Há algo inquietante na forma como a internet acompanha determinadas crises: quando acontecem diante de uma câmera, o sofrimento deixa de ser apenas sofrimento. Torna-se conteúdo, entretenimento e espetáculo.
Em 2025, Jéssica Augusta ganhou repercussão após participar de uma cerimônia com Ayahuasca e, posteriormente, apresentar comportamentos e discursos interpretados publicamente como um episódio psicótico, que culminou em uma internação. Depois, voltou à rotina que compartilhava nas redes: mochilões, surf, natureza e espiritualidade, um lifestyle leve e quase idílico de acompanhar.
Agora, em agosto de 2026, seus conteúdos voltaram a apresentar discursos semelhantes aos daquele período, incluindo a identificação com uma Pombagira.
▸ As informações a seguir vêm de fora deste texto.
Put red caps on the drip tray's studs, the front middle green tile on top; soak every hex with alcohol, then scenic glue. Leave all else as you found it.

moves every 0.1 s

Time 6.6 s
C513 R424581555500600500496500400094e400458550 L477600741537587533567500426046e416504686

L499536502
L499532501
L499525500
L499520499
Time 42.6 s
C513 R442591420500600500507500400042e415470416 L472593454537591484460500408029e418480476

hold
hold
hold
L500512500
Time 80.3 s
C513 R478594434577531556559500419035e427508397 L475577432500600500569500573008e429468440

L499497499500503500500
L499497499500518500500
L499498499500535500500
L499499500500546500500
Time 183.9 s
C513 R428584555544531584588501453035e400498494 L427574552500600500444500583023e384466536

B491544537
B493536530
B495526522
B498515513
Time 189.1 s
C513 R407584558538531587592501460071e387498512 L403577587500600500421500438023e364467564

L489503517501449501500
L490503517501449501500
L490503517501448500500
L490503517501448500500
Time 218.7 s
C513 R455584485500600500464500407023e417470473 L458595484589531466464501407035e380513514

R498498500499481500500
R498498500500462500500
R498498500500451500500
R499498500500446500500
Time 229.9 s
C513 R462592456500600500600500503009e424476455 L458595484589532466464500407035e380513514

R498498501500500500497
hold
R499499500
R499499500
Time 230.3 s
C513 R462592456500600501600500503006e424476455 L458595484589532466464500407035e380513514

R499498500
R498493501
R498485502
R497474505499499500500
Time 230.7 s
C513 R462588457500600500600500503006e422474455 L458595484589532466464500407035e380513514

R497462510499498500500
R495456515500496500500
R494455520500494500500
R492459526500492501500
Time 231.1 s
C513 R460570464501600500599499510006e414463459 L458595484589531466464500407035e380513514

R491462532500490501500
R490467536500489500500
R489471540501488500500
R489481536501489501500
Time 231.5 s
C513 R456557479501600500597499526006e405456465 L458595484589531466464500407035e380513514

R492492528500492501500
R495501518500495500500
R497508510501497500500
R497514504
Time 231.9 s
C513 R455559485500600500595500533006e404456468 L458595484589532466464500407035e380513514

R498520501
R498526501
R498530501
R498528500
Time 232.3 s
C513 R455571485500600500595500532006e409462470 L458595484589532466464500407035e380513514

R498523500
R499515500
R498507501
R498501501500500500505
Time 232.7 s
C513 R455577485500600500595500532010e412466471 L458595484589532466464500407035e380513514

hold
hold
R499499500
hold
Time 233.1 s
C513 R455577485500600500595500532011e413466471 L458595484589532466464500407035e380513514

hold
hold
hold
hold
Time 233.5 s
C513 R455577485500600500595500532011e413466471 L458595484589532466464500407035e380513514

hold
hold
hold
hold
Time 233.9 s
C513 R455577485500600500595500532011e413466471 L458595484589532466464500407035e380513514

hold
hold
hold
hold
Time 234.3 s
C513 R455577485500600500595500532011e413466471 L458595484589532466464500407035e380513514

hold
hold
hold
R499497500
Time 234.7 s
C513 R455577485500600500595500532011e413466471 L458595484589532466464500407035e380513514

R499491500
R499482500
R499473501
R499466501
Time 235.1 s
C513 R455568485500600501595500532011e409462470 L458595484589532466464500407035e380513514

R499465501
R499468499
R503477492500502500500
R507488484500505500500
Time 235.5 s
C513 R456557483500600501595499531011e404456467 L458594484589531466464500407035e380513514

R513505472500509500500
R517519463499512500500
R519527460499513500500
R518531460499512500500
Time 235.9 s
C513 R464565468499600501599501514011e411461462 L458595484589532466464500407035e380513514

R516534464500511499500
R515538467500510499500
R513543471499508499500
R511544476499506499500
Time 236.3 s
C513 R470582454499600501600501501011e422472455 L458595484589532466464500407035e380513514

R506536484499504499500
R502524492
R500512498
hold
É importante, porém, não transformar observação em diagnóstico. Não cabe às redes sociais (nem a nós) afirmar que Jéssica está novamente em surto. Uma experiência espiritual e um sofrimento psíquico também não são necessariamente opostos. O que merece atenção é a maneira como a internet interpreta (e muitas vezes banaliza) ambos.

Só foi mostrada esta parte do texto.